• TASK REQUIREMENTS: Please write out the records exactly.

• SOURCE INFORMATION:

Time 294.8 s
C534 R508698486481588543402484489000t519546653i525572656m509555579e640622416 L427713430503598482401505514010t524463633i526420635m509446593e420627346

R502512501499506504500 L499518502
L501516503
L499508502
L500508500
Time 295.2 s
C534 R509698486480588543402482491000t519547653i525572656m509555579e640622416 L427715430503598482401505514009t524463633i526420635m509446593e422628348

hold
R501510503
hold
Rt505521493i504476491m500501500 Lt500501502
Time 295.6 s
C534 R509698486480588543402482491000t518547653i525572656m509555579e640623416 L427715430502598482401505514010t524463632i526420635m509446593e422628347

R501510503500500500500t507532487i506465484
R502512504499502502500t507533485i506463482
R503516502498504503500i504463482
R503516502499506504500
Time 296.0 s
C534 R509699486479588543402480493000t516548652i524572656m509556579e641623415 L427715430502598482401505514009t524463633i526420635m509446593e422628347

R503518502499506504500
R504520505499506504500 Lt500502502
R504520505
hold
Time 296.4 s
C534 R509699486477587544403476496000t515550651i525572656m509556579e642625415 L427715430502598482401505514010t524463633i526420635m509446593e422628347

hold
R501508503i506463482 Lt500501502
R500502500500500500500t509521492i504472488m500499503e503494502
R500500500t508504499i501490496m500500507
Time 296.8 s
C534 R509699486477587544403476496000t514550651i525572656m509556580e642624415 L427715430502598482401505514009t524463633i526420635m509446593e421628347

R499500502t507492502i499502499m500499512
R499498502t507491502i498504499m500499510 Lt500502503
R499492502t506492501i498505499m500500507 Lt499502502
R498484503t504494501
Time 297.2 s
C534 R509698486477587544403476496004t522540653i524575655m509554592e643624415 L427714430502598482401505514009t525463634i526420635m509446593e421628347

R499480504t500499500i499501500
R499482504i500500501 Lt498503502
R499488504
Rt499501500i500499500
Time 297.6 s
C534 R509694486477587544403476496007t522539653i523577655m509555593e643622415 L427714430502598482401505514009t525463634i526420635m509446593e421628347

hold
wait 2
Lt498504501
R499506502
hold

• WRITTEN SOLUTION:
Time 294.8 s
C534 R508698486481588543402484489000t519546653i525572656m509555579e640622416 L427713430503598482401505514010t524463633i526420635m509446593e420627346

R502512501499506504500 L499518502
L501516503
L499508502
L500508500
Time 295.2 s
C534 R509698486480588543402482491000t519547653i525572656m509555579e640622416 L427715430503598482401505514009t524463633i526420635m509446593e422628348

hold
R501510503
hold
Rt505521493i504476491m500501500 Lt500501502
Time 295.6 s
C534 R509698486480588543402482491000t518547653i525572656m509555579e640623416 L427715430502598482401505514010t524463632i526420635m509446593e422628347

R501510503500500500500t507532487i506465484
R502512504499502502500t507533485i506463482
R503516502498504503500i504463482
R503516502499506504500
Time 296.0 s
C534 R509699486479588543402480493000t516548652i524572656m509556579e641623415 L427715430502598482401505514009t524463633i526420635m509446593e422628347

R503518502499506504500
R504520505499506504500 Lt500502502
R504520505
hold
Time 296.4 s
C534 R509699486477587544403476496000t515550651i525572656m509556579e642625415 L427715430502598482401505514010t524463633i526420635m509446593e422628347

hold
R501508503i506463482 Lt500501502
R500502500500500500500t509521492i504472488m500499503e503494502
R500500500t508504499i501490496m500500507
Time 296.8 s
C534 R509699486477587544403476496000t514550651i525572656m509556580e642624415 L427715430502598482401505514009t524463633i526420635m509446593e421628347

R499500502t507492502i499502499m500499512
R499498502t507491502i498504499m500499510 Lt500502503
R499492502t506492501i498505499m500500507 Lt499502502
R498484503t504494501
Time 297.2 s
C534 R509698486477587544403476496004t522540653i524575655m509554592e643624415 L427714430502598482401505514009t525463634i526420635m509446593e421628347

R499480504t500499500i499501500
R499482504i500500501 Lt498503502
R499488504
Rt499501500i500499500
Time 297.6 s
C534 R509694486477587544403476496007t522539653i523577655m509555593e643622415 L427714430502598482401505514009t525463634i526420635m509446593e421628347

hold
wait 2
Lt498504501
R499506502
hold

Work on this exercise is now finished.